How to override time zone without changing system clock

Hello,

As an organization level change, our Linux server time will be set to UTC.
Our current scripts (ksh & python) use system date heavily which right now is set to EST.
Is there a way to override the time zone of system date without actually changing system clock?

We are trying to handle the upcoming system time change to UTC in best way possible.
So if we can override the system time for a particular user profile that might be ideal.
This way we won't have to manually find each place in every script where date, touch datetime.datetime.now() (python) or something similar is used.

Is there any other/better way to do this?
Any relevant information would be greatly appreciated.
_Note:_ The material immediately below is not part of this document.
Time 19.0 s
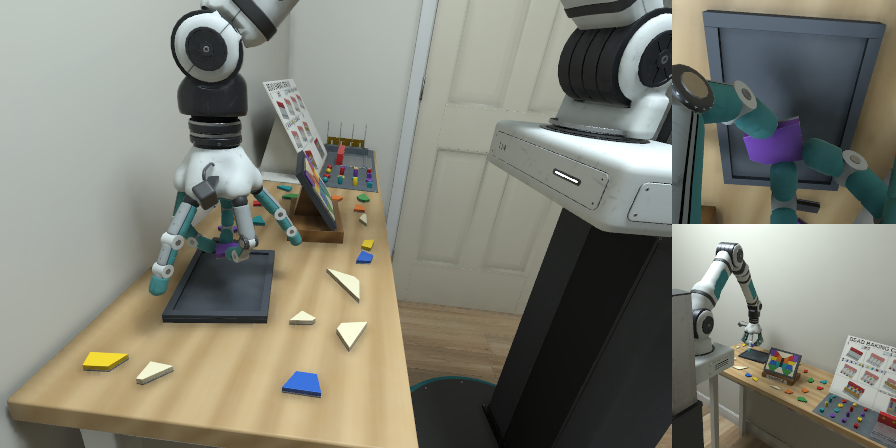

The time zone is a representation.
Changing it will not affect the system clock.

You can set it temporarily for one process, like

TZ=UTC date

Or set it for the current shell:

export TZ=UTC
date

and perhaps in the user's .bashrc and .profile, then it will be effective for all user processes.

Of course you can change the system default as well (e.g. by the timedatectl command). Then it will be effective for all system processes (including syslog or journald). Eventually they need to be restarted (consider a system reboot).

Thank you for all the information. I'll test this and I think it'll solve our problem.

  1. When I try TZ=UTC date I get date in UTC. But if I run date on next line it prints date in current time zone.
    Doing export TZ=UTC does make it permanent and I get UTC time zone when I run date.
  2. timedatectl is not available on our system. Could there be a different command that I can try?

Am I doing something wrong (for 1 above)?
We are on very old version on RHEL, 6.10 so not sure if this is what might be causing both these issues.

Yes, the TZ=UTC date is temporarily, just for the date process.

Yes RHEL 6 is certainly too old, and needs a different procedure. Google for "changing timezone redhat 6".

timedatectl is a systemd tool. RHEL 6 didn't use systemd yet. So, you probably have to do the permanent change in /etc/sysconfig/something.

Thank you @EmersonPrado I see cat /etc/sysconfig/clock gives me current time zone.